I know that’s a lot to ask of still images, but…I can aspire.

Do you employ socio-political research and history when conceiving your paintings or are the ideas focused on the contemporary space and time within our society?

Again, both. For my show, Schmatta, at Rachel Uffner, I did much research into the garment industry in NYC to provide context and content for the work but also to help me to connect with my roots. The painting 23-29 Washington Place, Greenwich Village for example, is an ode to the workers who perished in the Triangle Shirtwaist Factory fire, which, in 1911 was the largest workplace fire in New York City on record at the time.
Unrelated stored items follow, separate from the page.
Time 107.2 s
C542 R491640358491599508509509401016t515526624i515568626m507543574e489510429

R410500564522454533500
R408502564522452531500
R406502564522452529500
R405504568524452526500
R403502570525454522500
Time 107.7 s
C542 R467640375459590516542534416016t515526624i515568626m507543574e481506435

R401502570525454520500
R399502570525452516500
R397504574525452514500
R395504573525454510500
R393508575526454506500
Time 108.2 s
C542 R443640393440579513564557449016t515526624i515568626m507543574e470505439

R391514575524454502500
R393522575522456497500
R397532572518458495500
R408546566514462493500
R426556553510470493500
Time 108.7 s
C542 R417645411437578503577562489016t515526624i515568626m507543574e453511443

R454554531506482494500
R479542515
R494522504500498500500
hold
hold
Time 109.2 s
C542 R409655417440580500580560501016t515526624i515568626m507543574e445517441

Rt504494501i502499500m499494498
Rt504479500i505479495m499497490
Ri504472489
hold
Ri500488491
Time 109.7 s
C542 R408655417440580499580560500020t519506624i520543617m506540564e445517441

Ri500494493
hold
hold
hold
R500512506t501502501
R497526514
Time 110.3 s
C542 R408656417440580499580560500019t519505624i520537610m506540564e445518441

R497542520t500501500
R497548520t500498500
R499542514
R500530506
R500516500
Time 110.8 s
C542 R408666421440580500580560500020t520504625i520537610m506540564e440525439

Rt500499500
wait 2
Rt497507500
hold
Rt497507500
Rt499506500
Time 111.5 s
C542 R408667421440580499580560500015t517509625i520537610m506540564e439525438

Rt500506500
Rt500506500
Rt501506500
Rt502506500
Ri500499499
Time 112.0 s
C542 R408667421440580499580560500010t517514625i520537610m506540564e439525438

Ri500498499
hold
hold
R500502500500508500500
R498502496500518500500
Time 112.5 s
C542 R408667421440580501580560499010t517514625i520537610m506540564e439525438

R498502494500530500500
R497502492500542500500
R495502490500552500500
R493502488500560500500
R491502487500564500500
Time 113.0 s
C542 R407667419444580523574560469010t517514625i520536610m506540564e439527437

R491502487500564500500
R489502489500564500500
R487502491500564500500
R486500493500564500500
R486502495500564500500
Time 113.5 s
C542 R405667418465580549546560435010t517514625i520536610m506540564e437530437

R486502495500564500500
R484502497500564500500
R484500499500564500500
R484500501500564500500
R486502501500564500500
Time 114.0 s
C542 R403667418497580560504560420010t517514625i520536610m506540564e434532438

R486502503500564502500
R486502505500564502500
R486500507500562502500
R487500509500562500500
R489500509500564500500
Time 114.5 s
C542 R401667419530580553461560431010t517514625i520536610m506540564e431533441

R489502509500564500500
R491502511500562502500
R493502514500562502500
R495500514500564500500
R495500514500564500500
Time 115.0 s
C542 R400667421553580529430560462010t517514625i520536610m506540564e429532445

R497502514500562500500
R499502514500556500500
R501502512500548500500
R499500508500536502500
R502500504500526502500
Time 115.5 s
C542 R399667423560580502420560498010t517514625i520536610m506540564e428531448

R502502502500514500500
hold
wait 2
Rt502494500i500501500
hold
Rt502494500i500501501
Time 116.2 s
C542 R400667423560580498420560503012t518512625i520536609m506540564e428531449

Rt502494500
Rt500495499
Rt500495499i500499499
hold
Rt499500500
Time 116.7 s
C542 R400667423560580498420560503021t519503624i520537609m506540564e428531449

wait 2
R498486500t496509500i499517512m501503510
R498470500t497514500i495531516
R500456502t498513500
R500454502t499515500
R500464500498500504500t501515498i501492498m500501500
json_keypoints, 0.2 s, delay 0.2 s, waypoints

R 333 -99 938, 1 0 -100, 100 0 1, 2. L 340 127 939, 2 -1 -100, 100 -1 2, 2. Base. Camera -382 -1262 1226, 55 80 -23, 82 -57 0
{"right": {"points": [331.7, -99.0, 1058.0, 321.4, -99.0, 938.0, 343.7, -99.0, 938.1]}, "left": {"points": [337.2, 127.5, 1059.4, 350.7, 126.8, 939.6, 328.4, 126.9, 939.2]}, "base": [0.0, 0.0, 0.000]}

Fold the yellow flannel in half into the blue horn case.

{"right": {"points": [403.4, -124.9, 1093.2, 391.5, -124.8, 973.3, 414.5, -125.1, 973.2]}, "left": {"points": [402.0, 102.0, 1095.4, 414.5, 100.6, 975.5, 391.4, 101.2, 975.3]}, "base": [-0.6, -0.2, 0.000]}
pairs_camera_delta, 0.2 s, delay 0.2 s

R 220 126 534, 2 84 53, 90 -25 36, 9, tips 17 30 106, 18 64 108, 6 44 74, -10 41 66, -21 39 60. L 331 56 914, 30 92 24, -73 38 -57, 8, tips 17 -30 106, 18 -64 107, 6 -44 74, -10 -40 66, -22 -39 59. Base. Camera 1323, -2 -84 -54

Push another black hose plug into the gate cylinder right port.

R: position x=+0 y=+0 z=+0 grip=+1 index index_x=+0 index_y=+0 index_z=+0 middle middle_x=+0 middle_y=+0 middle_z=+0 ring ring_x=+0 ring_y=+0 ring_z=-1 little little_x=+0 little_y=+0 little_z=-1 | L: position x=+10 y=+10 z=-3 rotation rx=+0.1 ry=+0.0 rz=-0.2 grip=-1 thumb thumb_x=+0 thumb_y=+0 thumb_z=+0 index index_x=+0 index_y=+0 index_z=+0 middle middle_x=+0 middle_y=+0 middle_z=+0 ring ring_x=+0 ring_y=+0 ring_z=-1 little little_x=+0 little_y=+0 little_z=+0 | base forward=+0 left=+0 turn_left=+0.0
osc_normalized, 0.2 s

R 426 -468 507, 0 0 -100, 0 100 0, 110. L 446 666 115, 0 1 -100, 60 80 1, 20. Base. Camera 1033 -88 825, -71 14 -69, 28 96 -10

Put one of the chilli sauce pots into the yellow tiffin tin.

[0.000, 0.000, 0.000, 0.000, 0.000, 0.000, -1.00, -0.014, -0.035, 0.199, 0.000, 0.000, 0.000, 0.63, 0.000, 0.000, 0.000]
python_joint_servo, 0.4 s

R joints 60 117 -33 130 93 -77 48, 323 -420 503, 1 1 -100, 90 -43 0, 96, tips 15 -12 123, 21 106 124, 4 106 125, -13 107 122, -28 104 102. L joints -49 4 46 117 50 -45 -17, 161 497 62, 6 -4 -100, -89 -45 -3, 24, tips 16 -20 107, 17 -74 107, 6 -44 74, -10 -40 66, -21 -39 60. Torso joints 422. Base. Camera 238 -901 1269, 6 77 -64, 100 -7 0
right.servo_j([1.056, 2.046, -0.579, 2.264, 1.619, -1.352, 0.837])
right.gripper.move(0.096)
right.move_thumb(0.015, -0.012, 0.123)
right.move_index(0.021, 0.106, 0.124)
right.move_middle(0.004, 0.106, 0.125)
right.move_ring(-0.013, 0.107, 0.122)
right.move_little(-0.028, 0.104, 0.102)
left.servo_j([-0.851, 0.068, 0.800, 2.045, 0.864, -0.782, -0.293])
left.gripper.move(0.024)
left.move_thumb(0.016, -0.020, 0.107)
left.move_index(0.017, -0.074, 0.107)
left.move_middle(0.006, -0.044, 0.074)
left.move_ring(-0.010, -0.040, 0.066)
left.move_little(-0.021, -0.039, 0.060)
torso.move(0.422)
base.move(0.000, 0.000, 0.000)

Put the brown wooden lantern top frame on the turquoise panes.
It is perhaps more important though, that viewers can relate to or feel for the work in this time. I do not rely on the public to have specific knowledge of New York history or the golden age of Dutch still life painting, for example, but rather hope that there is enough universality and contemporaneity in the work that viewers are able to identify with. References to the pandemic, for example, are littered throughout my newest works, as are common American objects, foods, trash and depictions of everyday urban experiences, like riding the subway or waiting in a crowd.

The process of finding the silhouette narrative amongst the busyness of the quilted backgrounds, harkens to a modern experience of looking, as we are bombarded with more imagery and information than ever. It can be all the more difficult to find clarity and purpose amongst so much chaos. Lastly, the way that I mediate the paint is contemporary as it blurs the line between truth and fiction and capitalizes on the new potential of and inventions in acrylics.